May I ask why this expansion step is needed?

The pool size as denominated by POOL_BITS is equal to the message digest size 
of Blake - this is appropriate as this is the maximum amount of entropy Blake 
can transport if Blake is assumed to be an appropriate hash. Thus, the pool 
cannot generate more data without being reseeded as otherwise Blake is not a 
conditioner but acts as a random number generator "streching" the entropy.

Looking at the invokers of _extract_entropy it looks like all of them invoke 
this function to generate 32 bytes, i.e. BLAKE2S_HASH_SIZE. To me it looks 
like this streching function is not really used.

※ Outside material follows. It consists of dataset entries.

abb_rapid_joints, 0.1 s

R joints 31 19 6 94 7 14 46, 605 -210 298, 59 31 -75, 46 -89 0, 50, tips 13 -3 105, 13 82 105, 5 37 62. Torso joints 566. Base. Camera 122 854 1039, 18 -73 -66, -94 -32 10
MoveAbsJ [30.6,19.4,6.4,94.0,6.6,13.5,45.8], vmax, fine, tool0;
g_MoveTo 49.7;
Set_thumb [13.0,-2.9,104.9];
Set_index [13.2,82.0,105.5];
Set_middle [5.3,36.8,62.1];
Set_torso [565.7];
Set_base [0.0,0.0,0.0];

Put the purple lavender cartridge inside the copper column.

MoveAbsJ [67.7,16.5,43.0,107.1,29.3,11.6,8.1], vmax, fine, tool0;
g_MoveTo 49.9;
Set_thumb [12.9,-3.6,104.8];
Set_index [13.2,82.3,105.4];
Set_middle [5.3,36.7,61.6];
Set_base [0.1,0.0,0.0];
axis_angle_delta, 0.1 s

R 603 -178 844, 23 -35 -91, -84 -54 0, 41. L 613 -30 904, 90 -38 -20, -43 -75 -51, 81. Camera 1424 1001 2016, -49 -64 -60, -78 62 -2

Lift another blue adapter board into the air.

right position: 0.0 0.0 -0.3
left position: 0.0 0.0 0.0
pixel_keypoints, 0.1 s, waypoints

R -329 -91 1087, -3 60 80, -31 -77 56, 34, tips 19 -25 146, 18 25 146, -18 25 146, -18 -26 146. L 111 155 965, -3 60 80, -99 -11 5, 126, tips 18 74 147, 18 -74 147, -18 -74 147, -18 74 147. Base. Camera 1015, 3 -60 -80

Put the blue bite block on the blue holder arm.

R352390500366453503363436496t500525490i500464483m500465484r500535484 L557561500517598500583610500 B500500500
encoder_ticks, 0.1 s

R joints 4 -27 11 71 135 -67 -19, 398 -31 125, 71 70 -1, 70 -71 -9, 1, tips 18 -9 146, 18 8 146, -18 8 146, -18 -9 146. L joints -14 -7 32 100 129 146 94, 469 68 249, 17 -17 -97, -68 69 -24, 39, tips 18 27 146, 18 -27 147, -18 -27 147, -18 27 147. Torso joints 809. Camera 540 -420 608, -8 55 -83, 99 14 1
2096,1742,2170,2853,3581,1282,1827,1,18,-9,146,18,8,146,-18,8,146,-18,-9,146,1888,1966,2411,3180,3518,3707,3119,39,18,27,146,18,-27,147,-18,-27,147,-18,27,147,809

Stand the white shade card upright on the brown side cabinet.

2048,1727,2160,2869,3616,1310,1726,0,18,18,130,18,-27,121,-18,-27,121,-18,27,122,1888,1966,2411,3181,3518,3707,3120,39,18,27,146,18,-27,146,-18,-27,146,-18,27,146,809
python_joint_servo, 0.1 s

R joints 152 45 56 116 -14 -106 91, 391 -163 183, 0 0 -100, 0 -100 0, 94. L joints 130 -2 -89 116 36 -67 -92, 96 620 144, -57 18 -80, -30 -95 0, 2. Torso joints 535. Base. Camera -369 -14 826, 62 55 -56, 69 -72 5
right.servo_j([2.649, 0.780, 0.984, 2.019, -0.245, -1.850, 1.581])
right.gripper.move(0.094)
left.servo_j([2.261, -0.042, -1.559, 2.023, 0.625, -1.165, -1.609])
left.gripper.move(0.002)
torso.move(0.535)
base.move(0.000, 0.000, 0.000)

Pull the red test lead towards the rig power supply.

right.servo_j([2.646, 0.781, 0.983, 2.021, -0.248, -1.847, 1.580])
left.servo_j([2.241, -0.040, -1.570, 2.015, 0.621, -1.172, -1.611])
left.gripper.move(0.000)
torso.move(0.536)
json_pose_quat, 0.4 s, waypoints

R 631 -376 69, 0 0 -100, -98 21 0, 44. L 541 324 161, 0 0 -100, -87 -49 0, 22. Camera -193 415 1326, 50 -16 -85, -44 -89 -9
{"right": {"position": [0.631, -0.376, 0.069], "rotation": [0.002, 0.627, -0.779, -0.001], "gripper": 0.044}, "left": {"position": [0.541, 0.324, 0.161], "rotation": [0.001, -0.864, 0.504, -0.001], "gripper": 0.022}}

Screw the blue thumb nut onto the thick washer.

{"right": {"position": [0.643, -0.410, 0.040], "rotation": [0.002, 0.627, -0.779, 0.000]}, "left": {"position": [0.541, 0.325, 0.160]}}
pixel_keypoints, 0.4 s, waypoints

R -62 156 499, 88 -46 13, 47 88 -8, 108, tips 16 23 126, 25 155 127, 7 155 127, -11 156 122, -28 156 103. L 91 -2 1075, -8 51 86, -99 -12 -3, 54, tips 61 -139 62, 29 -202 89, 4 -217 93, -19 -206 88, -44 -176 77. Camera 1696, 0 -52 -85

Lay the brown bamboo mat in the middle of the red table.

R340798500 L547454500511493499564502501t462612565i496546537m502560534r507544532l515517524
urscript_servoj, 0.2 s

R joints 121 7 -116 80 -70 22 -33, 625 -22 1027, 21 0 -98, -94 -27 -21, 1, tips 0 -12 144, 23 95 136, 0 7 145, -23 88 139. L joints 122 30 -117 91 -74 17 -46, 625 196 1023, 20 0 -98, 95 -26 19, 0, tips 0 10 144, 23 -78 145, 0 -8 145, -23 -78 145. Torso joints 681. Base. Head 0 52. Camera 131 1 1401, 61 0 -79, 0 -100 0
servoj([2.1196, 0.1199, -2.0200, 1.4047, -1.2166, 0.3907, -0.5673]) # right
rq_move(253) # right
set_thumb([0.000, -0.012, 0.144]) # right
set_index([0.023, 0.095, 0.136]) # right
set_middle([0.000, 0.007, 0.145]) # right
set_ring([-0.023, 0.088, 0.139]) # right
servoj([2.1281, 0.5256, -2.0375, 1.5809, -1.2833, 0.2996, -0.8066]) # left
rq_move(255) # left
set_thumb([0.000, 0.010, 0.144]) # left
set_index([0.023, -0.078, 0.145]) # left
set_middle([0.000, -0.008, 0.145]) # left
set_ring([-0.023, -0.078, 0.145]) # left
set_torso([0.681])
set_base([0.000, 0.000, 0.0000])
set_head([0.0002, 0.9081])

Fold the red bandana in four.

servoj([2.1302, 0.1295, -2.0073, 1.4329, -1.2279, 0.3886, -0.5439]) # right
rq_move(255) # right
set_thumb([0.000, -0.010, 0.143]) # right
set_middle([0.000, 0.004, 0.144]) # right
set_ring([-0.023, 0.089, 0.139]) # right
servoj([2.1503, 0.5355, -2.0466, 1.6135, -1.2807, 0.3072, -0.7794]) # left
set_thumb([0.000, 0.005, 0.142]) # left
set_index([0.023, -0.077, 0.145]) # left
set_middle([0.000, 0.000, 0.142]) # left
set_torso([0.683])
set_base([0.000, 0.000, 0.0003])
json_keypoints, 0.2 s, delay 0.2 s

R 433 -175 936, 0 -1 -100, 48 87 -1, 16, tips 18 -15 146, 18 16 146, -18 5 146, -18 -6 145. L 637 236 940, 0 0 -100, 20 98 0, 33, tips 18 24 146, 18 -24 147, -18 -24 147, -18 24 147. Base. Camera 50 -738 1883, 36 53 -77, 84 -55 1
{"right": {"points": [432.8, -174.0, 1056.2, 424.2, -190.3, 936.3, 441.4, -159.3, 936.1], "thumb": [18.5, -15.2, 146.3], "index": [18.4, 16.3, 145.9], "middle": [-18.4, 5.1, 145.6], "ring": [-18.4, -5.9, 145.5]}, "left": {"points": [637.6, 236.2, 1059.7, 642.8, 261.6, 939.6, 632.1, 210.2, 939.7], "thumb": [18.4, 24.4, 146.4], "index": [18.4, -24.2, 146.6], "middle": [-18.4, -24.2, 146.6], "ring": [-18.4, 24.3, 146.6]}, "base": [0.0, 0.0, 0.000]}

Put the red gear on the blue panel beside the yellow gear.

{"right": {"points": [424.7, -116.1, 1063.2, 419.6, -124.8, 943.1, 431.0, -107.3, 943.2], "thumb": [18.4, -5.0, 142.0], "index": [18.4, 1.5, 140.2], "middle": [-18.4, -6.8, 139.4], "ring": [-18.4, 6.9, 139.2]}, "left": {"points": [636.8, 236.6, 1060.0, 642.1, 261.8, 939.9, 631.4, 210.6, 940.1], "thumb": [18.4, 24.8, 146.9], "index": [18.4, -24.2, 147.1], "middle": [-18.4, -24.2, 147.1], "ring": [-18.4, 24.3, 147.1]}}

Even if the caller of this function requests more bytes at one point in time, 
may I ask whether delivering more bits than entropy is can ever be present in 
the pool is appropriate? As Blake acts as a conditioner, shouldn't it limit 
the output size to the maximum entropy it can convey? I.e. at most one Blake 
block should be generated in the extract function. Naturally, it can be 
truncated if the caller requests less data.


Ciao
Stephan
Jason A. Donenfeld Feb. 2, 2022, 12:23 p.m. UTC | #3
Hi Stephan,

It's like this for a few reasons:

- Primarily, we want to feed 32 bytes back in after finalization (in
this case as a PRF key), just as the code does before this patch, and
return 32 bytes to the caller, and we don't want those to be relatable
to each other after the seed is erased from the stack.
- Actually, your statement isn't correct: _extract_entropy is called
for 48 bytes at ~boot time, with the extra 16 bytes affecting the
block and nonce positions of the chacha state. I'm not sure this is
very sensible to do -- it really is not adding anything -- but I'd
like to avoid changing multiple things at once, when these are better
discussed and done separately. (I have a separate patch for something
along those lines.)
- Similarly, I'd like to avoid changing the general idea of what
_extract_entropy does (the underscore version has never accounted for
entropy counts), deferring anything like that, should it become
necessary, to an additional patch, where again it can be discussed
separately.
- By deferring the RDRAND addition to the second phase, we avoid a
potential compression call while the input pool lock is held, reducing
our critical section.
- HKDF-like constructions are well studied and understood in the model
we're working in, so it forms a natural and somewhat boring fit for
doing what we want to do.

Regards,
Jason
Simo Sorce Feb. 2, 2022, 1:36 p.m. UTC | #4
Jason,
if the current code is mistakenly stretching the entropy, perhaps the
correct curse of action is to correct that mistake first, before
introducing a new conditioning function.
As it is, these patches cannot be say to just perform conditioning if
they are stretching the entropy, the risk is compounding errors and
voiding any reasonable analysis of the entropy carried through the RNG.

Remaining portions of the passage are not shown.